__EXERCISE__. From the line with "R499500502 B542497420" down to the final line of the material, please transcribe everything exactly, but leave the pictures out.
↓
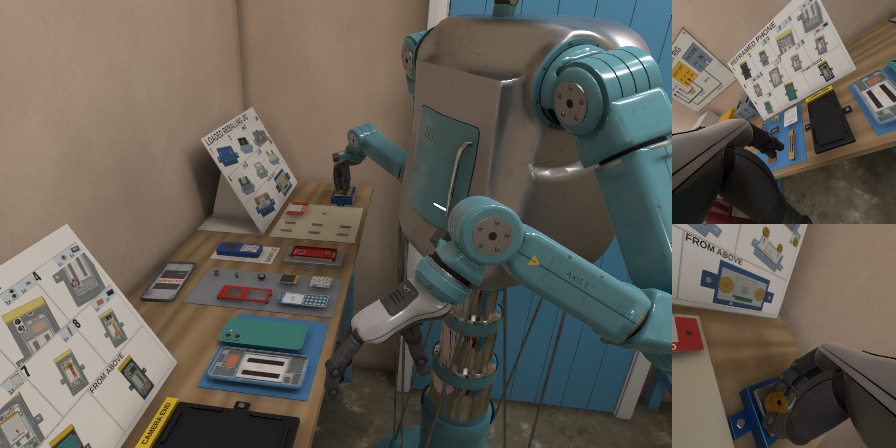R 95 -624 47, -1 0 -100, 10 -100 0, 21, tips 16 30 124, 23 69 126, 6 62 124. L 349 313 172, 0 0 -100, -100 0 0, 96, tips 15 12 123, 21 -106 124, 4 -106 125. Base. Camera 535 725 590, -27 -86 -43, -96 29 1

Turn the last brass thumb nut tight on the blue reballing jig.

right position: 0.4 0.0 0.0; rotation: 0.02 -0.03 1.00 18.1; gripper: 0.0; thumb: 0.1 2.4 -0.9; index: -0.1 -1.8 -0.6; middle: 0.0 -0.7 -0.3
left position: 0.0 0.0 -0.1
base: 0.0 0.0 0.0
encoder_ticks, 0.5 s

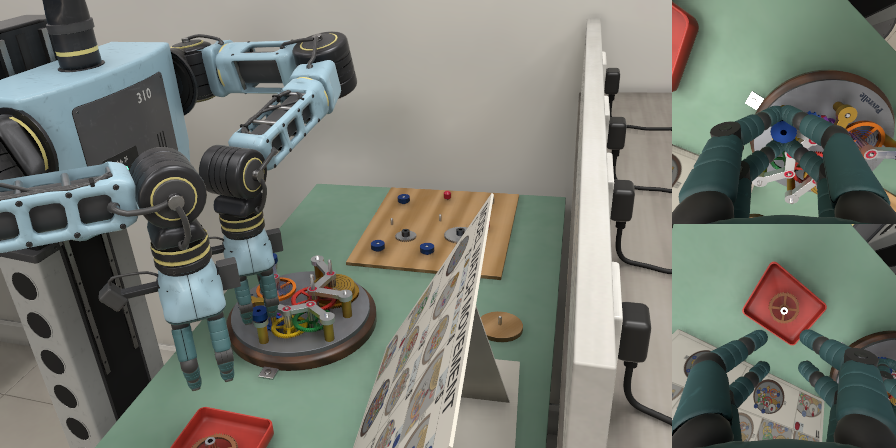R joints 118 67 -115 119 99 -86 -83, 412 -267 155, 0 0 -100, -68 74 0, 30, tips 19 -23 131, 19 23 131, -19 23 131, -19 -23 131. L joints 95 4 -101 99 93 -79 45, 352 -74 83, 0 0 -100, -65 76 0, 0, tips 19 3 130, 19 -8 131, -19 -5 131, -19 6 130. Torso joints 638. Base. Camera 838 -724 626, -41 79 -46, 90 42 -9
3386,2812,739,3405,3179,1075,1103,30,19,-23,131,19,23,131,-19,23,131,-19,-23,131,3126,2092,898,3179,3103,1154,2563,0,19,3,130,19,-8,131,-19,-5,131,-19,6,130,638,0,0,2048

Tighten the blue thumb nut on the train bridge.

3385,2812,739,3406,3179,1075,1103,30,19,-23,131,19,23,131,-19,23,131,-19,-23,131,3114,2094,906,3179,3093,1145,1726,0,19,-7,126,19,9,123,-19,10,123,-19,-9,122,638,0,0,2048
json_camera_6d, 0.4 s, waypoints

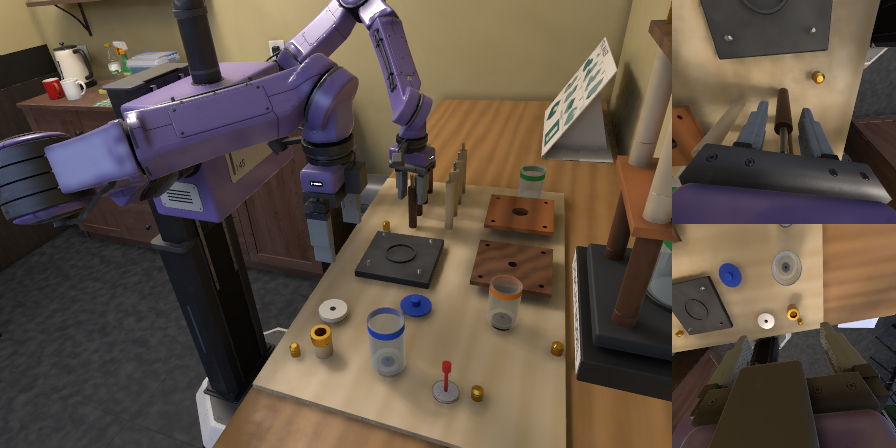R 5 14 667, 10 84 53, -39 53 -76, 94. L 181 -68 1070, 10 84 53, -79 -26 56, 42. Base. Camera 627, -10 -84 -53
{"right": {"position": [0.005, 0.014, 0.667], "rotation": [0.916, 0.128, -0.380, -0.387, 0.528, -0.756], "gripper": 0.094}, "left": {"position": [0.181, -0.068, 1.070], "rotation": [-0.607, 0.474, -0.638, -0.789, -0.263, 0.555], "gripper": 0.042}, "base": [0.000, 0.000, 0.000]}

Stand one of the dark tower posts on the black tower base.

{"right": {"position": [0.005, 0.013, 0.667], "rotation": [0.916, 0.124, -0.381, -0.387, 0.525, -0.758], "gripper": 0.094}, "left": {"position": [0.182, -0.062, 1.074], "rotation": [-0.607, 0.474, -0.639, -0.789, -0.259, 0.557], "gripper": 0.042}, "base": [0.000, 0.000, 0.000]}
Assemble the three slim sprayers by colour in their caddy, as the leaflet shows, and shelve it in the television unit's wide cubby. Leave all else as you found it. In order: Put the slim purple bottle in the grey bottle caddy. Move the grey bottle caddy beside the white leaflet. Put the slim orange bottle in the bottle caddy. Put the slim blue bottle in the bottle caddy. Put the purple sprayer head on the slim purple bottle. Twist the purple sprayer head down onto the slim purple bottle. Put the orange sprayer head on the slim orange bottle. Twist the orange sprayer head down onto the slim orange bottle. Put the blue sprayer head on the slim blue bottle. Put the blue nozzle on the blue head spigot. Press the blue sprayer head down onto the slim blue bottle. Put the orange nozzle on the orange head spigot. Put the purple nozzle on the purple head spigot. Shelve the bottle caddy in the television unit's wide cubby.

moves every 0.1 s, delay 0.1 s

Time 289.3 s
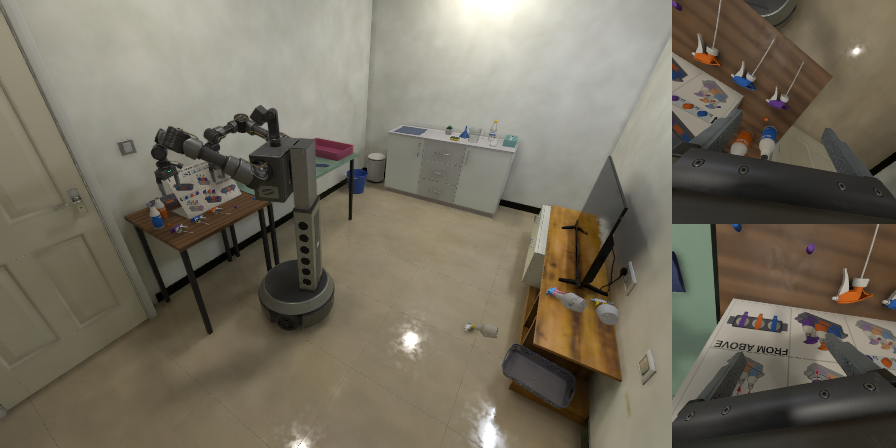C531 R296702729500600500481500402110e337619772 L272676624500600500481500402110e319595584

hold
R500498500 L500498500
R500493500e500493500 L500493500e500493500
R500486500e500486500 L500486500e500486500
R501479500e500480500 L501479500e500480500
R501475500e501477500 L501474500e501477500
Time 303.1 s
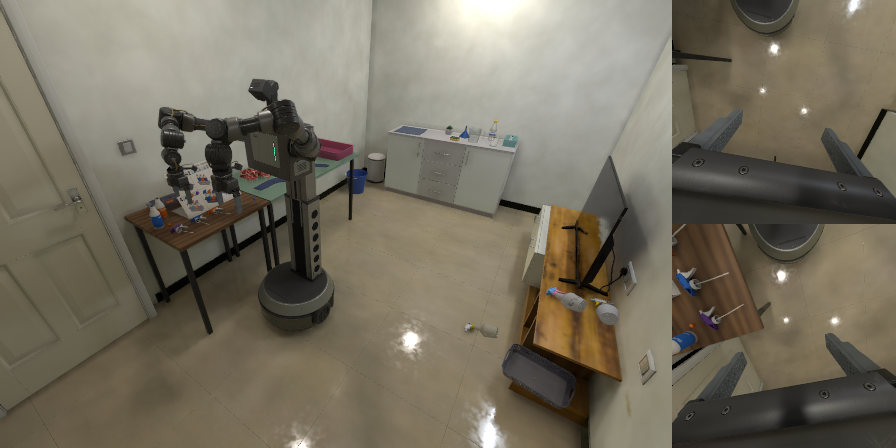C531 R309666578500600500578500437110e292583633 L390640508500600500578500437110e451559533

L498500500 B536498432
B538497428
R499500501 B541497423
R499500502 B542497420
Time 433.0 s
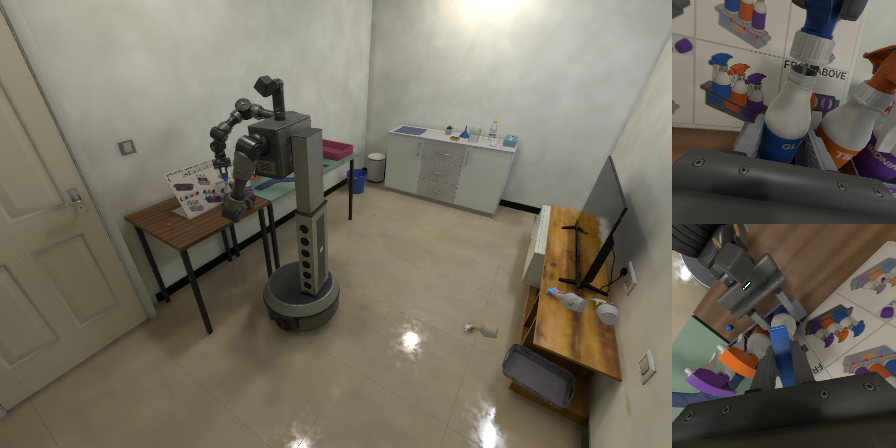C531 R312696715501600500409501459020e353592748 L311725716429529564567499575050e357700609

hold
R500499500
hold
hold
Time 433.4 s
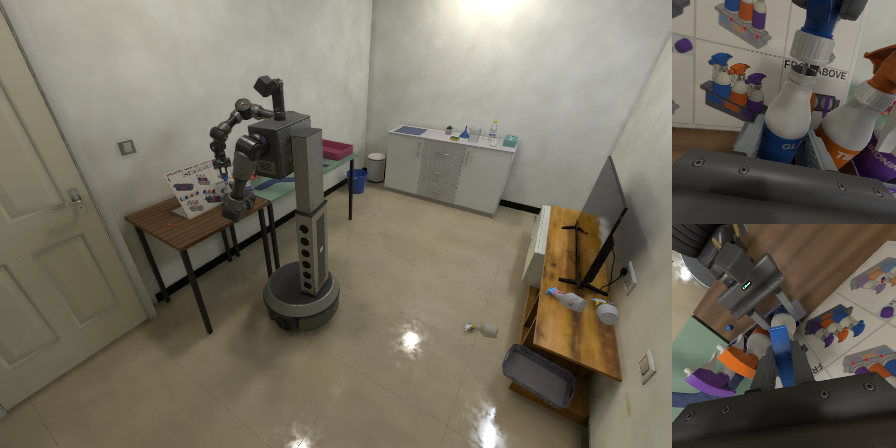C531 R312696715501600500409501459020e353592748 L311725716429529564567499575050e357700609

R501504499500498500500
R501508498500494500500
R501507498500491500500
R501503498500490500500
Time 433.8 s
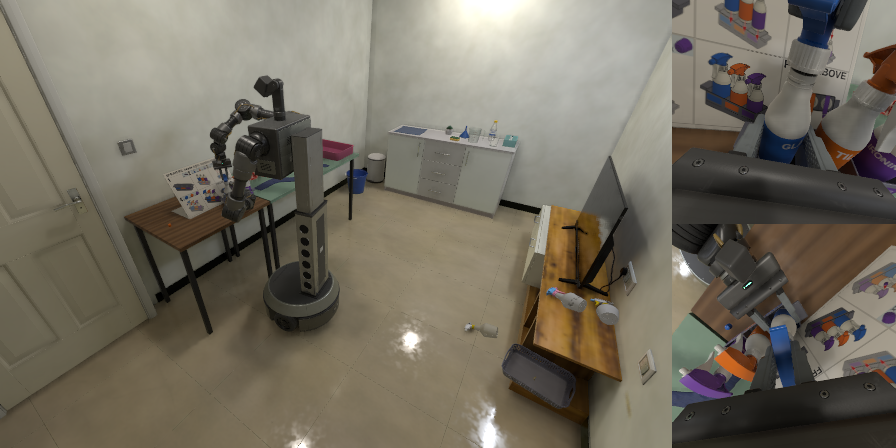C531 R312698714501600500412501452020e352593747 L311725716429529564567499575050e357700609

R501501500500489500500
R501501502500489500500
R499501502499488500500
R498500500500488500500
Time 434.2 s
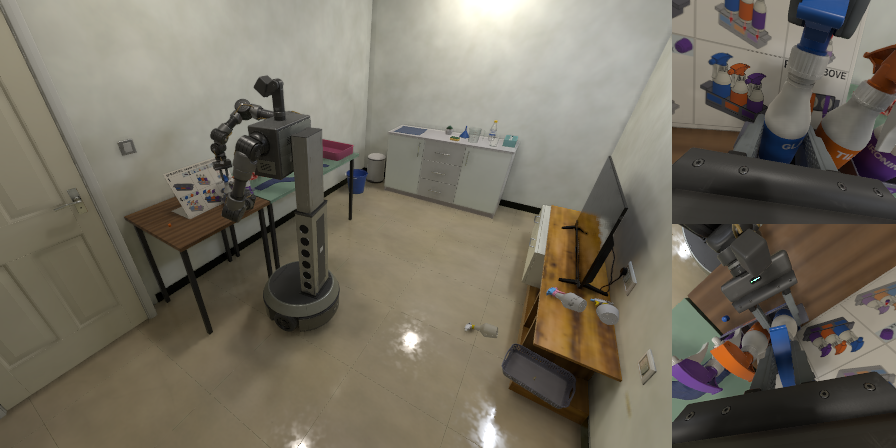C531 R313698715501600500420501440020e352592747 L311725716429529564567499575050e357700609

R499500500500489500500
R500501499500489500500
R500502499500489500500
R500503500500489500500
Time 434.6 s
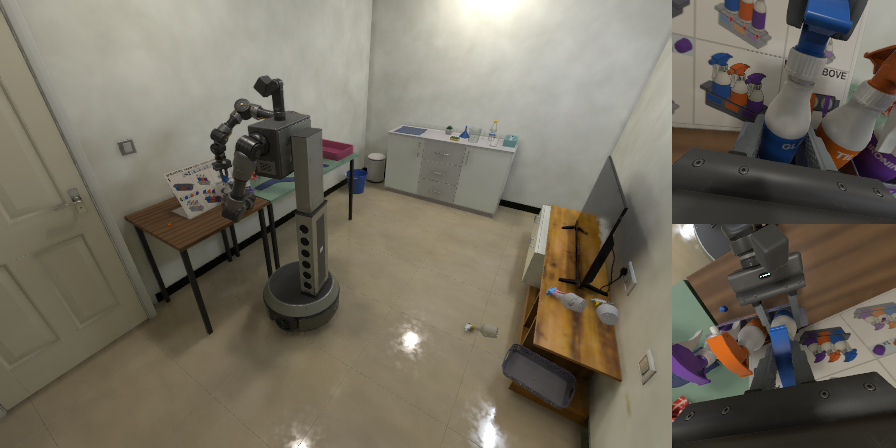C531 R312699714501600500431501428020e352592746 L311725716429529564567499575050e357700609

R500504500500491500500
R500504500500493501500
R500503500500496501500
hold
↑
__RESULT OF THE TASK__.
R499500502 B542497420
Time 433.0 s
C531 R312696715501600500409501459020e353592748 L311725716429529564567499575050e357700609

hold
R500499500
hold
hold
Time 433.4 s
C531 R312696715501600500409501459020e353592748 L311725716429529564567499575050e357700609

R501504499500498500500
R501508498500494500500
R501507498500491500500
R501503498500490500500
Time 433.8 s
C531 R312698714501600500412501452020e352593747 L311725716429529564567499575050e357700609

R501501500500489500500
R501501502500489500500
R499501502499488500500
R498500500500488500500
Time 434.2 s
C531 R313698715501600500420501440020e352592747 L311725716429529564567499575050e357700609

R499500500500489500500
R500501499500489500500
R500502499500489500500
R500503500500489500500
Time 434.6 s
C531 R312699714501600500431501428020e352592746 L311725716429529564567499575050e357700609

R500504500500491500500
R500504500500493501500
R500503500500496501500
hold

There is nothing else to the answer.